With or without drugs, we opened our minds to Asian philosophies and spiritual practices, and discovered that without them, we probably really couldn’t have quantum physics.

We discovered ecology (it was always there, just most people hadn’t noticed before)

Above all, we were free, free, free.

So What Happened?

Today, we have become smug, arrogant, complacent, and conservative.

The individual freedom we all thirsted for so much has become selfishness and egoism. We disdain community values while preaching them to others.

We criticise our children and grandchildren, claiming they have a smug sense of entitlement which, in fact, is our own even smugger notion of our own supposedly superior positions.

Instead of changing the world, we want to send it back to the stone age.

We want to close the doors, circle the wagons, seek refuge behind an “identity” we would have disdained when we were 20, and shut others out. Tough luck if they die on the open sea trying to escape wars that we instigated and let others fight.

We vote for ultra-conservative, even extreme right-wing leaders who promise things they know they cannot and will never deliver, but whose bombastic simplicity reassures us.

We are the epitome of “do what I say, not as I do,” and then we decry the cynicism of younger generations.

We think we were the last people to invent anything of worth.

“We are old, Father William…”

I weep for my generation.

Author’s note: Nothing in this post is proven, it’s all opinion. My own. I would love for someone to prove me wrong.

Author: Ray

Ray Gallon is president and co-founder of The Transformation Society (www.transformationsociety.net), a research, training and consulting company focusing on building learning organisations that can manage complexity and the digital transformation. He has over 40 years as a communicator, first as an award-winning radio producer and journalist, then in the technical content industries. His management experience includes a stint as program manager of WNYC-FM, New York City’s public radio station. Ray is a self-described "humanist nerd," and has always been interested in the meeting point between technology and culture, and has used his broad experience to advantage with companies such as IBM, General Electric Health Care, Alcatel, 3M, and the OECD, as well as in smaller companies and startup enterprises. Ray recently helped co-found the Information 4.0 Consortium (www.information4zero.org) and serves as its current president. Ray is a university lecturer and a keynote speaker at events throughout the world. He has contributed articles and chapters to many books and periodicals and is the editor of the recently published “Language of Technical Communication” (XML Press).

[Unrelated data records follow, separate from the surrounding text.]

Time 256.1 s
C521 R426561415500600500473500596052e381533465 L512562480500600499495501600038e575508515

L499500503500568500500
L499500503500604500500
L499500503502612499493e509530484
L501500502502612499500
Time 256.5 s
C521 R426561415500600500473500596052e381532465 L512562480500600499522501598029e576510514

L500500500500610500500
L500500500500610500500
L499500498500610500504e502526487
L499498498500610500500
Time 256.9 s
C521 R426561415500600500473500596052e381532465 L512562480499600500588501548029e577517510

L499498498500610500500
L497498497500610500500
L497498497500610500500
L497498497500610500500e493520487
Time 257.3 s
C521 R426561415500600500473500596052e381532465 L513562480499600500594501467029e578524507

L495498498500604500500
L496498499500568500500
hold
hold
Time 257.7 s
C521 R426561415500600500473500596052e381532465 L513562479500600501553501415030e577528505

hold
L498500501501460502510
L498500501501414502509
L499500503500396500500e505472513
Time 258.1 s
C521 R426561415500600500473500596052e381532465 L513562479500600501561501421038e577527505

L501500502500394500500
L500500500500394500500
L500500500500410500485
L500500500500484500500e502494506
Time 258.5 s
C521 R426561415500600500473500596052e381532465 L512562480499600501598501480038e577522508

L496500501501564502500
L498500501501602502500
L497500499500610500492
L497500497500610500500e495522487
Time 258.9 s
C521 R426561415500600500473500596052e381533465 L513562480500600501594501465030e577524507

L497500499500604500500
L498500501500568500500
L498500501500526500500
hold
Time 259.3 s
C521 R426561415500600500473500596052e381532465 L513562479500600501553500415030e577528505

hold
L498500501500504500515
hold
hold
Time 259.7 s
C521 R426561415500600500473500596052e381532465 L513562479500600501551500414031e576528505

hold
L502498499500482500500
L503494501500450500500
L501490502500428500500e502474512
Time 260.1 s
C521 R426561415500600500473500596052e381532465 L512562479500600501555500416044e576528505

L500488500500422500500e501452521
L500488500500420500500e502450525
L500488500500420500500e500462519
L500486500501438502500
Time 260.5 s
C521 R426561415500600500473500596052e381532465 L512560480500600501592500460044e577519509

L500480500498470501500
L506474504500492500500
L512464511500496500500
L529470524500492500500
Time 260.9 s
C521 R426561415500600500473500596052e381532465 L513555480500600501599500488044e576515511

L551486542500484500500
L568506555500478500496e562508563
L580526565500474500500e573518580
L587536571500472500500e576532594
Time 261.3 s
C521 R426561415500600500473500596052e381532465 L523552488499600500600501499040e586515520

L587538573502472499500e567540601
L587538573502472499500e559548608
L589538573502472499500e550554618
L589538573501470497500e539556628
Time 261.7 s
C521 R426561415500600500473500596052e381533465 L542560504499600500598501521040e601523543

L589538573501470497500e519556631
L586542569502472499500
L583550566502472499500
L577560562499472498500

2 thoughts on “Talking About My Generation”

  1. When we were young, we were naive. Now we are old, we are afraid.

    Just like every other generation.

    But because there are so many of us, our naivete reshaped society when we were young and our fear reshapes it again now we are old.

    Under normal conditions, the naivete of the young and the fear of the old balance society between liberality and caution. But we have thrown off that balance with gleeful self-congratulation. Twice.

    We will not live long enough to see things come back into balance.

    1. Mark, I fear you’ve nailed it. Wish it weren’t so, but there you have it. The wheel turns, in the end it’s quite mundane, isn’t it?